Die Klägerin vertreibt im Internet Kunstdrucke sowie Poster und stützte ihre Klage auf eine Verletzung ihres Unternehmenskennzeichens “Posterlounge” und ihre Marken mit dem Wortbestandteil “Posterlounge”.

Die Beklagte betreibt im Internet eine Verkaufsplattform, über die u.a. ebenfalls Poster verkauft werden. Die Suchmaschine der Verkaufsplattform hatte sie so programmiert, dass Suchanfragen der Nutzer automatisch gesammelt, analysiert und dazu verwendet wurden, späteren Nutzern Suchworte vorzuschlagen. Die gesammelten Suchdaten wurden darüber hinaus auch in den Quelltext der Internetseite der Beklagten aufgenommen, sofern sie vom Programm automatisch zu Suchvorschlägen umgesetzt worden waren. Dazu gehörte vorliegend auch die Zeichenkombination “poster lounge”. Da Internetsuchmaschinen nicht nur den sichtbaren Teil einer Internetpräsenz durchsuchen, sondern auch den Quelltext, wurde “poster lounge” auch in Trefferlisten von Internetsuchmaschinen aufgeführt.

Dies beanstandete die Klägerin und machte eine Verletzung ihrer Kennzeichenrechte geltend. In den ersten beiden Instanzen hatte sie mit ihrer Klage weitgehend Erfolg.

Entscheidung

Der Bundesgerichtshof (BGH) bestätigte in seinem Urteil vom 30. Juli 2015 die Vorinstanzen und bejahte eine Haftung der Beklagten.
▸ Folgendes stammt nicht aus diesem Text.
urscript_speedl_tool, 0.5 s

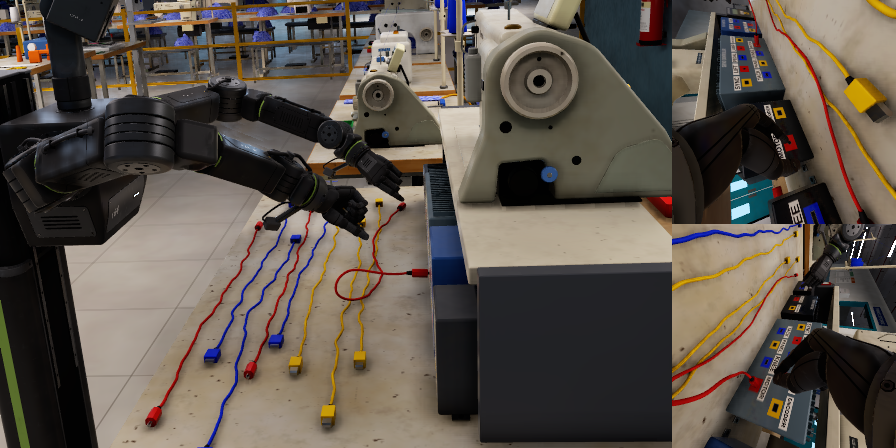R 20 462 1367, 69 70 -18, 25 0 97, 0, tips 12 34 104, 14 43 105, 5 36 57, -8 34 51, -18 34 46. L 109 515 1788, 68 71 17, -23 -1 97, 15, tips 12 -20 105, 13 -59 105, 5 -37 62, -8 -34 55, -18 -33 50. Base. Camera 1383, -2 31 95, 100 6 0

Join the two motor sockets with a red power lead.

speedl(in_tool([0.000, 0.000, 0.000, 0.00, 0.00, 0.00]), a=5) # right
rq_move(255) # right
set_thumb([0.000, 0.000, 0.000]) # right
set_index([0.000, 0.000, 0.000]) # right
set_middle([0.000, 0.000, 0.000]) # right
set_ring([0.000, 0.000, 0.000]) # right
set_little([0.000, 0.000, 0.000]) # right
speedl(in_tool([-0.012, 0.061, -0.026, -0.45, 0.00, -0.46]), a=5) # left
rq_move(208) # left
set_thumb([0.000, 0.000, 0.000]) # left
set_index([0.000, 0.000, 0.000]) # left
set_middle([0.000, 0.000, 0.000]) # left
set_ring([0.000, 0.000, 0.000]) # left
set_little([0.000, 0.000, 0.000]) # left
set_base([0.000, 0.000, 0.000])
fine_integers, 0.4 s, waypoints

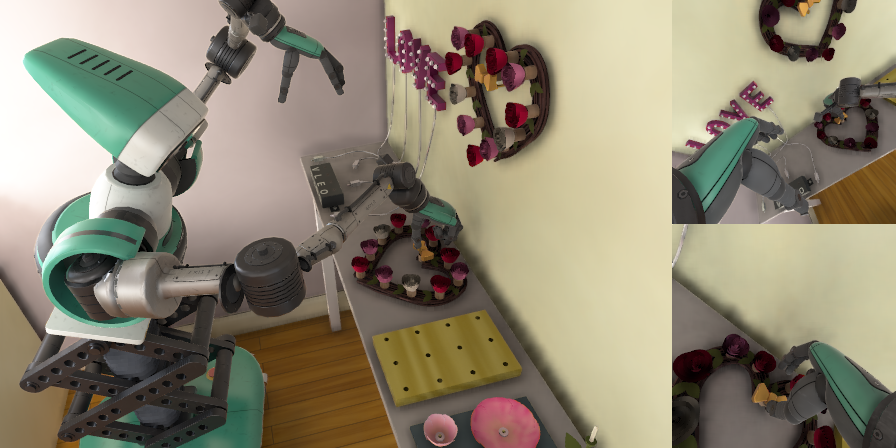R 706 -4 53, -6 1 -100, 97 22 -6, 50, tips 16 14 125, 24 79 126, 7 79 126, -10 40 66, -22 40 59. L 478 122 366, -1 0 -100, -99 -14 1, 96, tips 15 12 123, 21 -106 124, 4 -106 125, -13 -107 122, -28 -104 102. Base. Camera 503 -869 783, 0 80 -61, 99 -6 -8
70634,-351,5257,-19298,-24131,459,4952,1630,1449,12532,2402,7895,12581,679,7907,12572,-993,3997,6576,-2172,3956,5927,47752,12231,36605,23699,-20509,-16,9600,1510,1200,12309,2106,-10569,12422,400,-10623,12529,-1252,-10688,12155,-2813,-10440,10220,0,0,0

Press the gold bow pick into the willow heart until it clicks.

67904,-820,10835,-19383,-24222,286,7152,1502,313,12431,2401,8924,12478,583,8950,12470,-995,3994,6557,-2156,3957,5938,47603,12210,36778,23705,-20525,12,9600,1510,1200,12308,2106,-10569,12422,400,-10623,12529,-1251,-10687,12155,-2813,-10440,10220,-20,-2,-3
Der Betreiber einer Verkaufsplattform, der seine Internetpräsenz so programmiert, dass Suchanfragen der Nutzer automatisch in einer mit der Marke eines Dritten verwechselbaren Weise in den eigenen Quelltext aufgenommen werden, sei aufgrund aktiven Tuns als Täter dafür verantwortlich, dass eine Internetsuchmaschine aus den im Quelltext aufgefundenen Begriffen einen Treffereintrag generiert.

Fazit

Die Programmierung einer Internetpräsenz dahingehend, dass Suchanfragen der Nutzer automatisch ausgewertet und einzelne Suchbegriffe in den Quelltext aufgenommen werden, ist eine besondere Form der Suchmaschinenoptimierung. Nach der Entscheidung des Bundesgerichtshofs ist insoweit jedoch größte Vorsicht geboten, da nicht auszuschließen ist, dass aufgrund der Programmierung automatisch Begriffe im Quelltext gespeichert werden, bei denen eine Identität/Ähnlichkeit zu Unternehmenskennzeichen und/oder Marken Dritter besteht, die u.a. Unterlassung und Schadensersatz verlangen könnten.